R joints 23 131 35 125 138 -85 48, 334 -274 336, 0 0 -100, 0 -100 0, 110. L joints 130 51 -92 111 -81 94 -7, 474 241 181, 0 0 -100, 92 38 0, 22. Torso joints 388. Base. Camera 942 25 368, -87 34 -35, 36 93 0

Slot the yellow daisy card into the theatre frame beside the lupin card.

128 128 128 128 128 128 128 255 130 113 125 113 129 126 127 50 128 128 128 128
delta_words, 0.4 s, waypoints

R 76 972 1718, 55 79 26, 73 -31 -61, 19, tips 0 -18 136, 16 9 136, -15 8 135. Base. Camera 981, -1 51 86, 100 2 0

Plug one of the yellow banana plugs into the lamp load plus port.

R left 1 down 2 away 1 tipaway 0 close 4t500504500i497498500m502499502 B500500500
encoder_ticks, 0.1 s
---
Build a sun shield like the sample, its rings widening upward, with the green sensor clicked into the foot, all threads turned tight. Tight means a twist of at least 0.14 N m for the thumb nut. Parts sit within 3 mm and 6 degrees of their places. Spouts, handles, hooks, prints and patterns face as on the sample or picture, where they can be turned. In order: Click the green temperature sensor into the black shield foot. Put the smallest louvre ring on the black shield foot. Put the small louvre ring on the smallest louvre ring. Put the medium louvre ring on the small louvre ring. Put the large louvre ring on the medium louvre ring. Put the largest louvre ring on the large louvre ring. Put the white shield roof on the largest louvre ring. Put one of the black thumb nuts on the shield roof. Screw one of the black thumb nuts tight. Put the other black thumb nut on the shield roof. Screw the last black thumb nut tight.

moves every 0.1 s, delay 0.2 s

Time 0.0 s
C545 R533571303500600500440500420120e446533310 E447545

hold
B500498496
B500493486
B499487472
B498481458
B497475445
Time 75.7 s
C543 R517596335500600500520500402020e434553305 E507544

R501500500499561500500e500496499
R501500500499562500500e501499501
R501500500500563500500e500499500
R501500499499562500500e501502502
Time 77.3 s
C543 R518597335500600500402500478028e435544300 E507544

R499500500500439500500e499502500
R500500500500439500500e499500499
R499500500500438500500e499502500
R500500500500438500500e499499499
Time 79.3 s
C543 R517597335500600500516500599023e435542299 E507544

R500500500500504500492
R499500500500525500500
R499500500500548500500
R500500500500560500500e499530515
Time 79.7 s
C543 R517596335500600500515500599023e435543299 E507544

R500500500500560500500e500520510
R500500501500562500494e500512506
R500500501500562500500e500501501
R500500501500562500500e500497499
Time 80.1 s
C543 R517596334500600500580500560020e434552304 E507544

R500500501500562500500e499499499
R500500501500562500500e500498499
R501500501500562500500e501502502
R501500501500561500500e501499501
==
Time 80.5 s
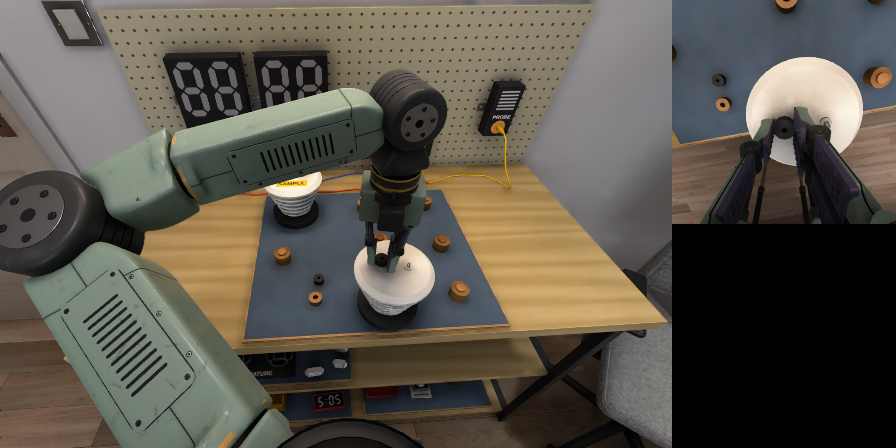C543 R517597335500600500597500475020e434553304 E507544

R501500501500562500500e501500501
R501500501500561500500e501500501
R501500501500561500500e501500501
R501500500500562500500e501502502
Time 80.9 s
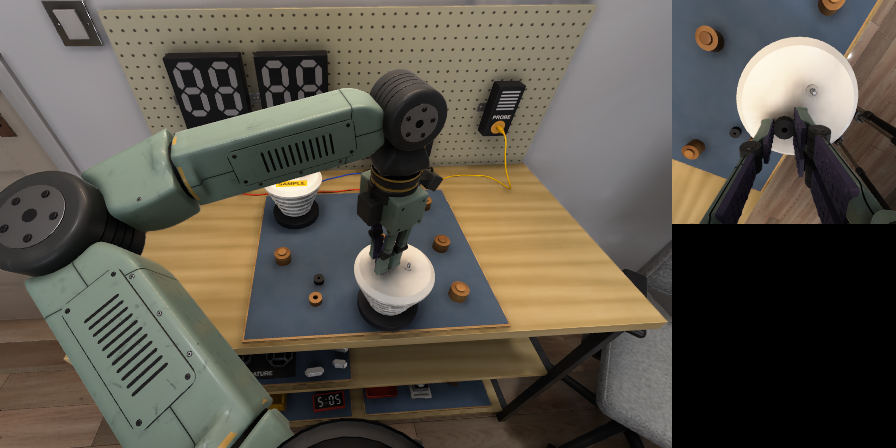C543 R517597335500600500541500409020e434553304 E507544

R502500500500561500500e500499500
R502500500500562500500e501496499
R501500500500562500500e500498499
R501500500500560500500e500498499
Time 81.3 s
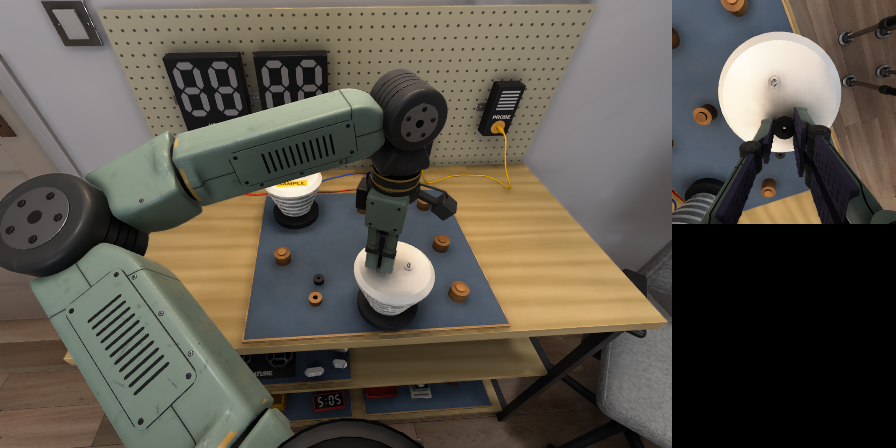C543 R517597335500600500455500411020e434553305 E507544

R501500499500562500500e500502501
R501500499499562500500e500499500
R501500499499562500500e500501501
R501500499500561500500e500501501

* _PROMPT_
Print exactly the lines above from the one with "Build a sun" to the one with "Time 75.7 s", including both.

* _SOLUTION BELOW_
Build a sun shield like the sample, its rings widening upward, with the green sensor clicked into the foot, all threads turned tight. Tight means a twist of at least 0.14 N m for the thumb nut. Parts sit within 3 mm and 6 degrees of their places. Spouts, handles, hooks, prints and patterns face as on the sample or picture, where they can be turned. In order: Click the green temperature sensor into the black shield foot. Put the smallest louvre ring on the black shield foot. Put the small louvre ring on the smallest louvre ring. Put the medium louvre ring on the small louvre ring. Put the large louvre ring on the medium louvre ring. Put the largest louvre ring on the large louvre ring. Put the white shield roof on the largest louvre ring. Put one of the black thumb nuts on the shield roof. Screw one of the black thumb nuts tight. Put the other black thumb nut on the shield roof. Screw the last black thumb nut tight.

moves every 0.1 s, delay 0.2 s

Time 0.0 s
C545 R533571303500600500440500420120e446533310 E447545

hold
B500498496
B500493486
B499487472
B498481458
B497475445
Time 75.7 s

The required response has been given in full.